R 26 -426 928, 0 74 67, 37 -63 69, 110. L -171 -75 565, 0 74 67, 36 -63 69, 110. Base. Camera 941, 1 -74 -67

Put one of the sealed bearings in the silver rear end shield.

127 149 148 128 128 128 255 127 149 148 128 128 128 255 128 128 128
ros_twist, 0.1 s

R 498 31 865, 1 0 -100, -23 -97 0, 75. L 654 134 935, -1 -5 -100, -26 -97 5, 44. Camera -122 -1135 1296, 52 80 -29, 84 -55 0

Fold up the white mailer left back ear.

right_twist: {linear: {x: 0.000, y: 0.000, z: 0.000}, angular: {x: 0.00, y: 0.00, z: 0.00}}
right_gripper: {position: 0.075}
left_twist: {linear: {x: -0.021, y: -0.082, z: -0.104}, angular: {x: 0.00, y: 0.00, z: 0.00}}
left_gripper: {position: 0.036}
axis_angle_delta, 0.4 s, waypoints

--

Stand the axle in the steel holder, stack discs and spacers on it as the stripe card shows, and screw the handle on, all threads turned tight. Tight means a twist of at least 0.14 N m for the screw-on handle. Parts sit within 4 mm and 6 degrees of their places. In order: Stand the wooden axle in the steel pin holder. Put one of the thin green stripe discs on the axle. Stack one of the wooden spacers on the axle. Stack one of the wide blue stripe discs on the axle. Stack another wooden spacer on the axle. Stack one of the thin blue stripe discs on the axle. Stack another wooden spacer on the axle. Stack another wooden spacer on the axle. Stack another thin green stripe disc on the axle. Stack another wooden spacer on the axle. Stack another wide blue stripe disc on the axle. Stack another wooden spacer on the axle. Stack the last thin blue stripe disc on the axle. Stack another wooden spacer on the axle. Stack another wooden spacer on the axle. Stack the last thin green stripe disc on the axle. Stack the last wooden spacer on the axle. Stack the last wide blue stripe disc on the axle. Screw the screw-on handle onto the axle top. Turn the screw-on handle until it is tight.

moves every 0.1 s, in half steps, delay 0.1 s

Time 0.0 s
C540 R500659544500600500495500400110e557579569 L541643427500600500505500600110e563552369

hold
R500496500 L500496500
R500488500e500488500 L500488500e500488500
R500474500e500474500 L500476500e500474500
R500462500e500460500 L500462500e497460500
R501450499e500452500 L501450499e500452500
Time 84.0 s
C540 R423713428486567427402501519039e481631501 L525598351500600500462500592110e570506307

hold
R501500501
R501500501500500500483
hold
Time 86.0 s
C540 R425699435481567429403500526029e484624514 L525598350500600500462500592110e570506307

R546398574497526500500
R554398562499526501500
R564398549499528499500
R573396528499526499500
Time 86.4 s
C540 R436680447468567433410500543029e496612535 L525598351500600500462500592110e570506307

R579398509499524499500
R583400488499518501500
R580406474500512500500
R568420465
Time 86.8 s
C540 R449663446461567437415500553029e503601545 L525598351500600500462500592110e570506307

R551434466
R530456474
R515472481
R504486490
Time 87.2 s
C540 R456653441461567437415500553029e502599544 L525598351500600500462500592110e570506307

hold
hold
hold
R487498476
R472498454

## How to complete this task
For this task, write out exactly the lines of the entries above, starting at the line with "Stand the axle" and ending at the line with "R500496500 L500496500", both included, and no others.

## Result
Stand the axle in the steel holder, stack discs and spacers on it as the stripe card shows, and screw the handle on, all threads turned tight. Tight means a twist of at least 0.14 N m for the screw-on handle. Parts sit within 4 mm and 6 degrees of their places. In order: Stand the wooden axle in the steel pin holder. Put one of the thin green stripe discs on the axle. Stack one of the wooden spacers on the axle. Stack one of the wide blue stripe discs on the axle. Stack another wooden spacer on the axle. Stack one of the thin blue stripe discs on the axle. Stack another wooden spacer on the axle. Stack another wooden spacer on the axle. Stack another thin green stripe disc on the axle. Stack another wooden spacer on the axle. Stack another wide blue stripe disc on the axle. Stack another wooden spacer on the axle. Stack the last thin blue stripe disc on the axle. Stack another wooden spacer on the axle. Stack another wooden spacer on the axle. Stack the last thin green stripe disc on the axle. Stack the last wooden spacer on the axle. Stack the last wide blue stripe disc on the axle. Screw the screw-on handle onto the axle top. Turn the screw-on handle until it is tight.

moves every 0.1 s, in half steps, delay 0.1 s

Time 0.0 s
C540 R500659544500600500495500400110e557579569 L541643427500600500505500600110e563552369

hold
R500496500 L500496500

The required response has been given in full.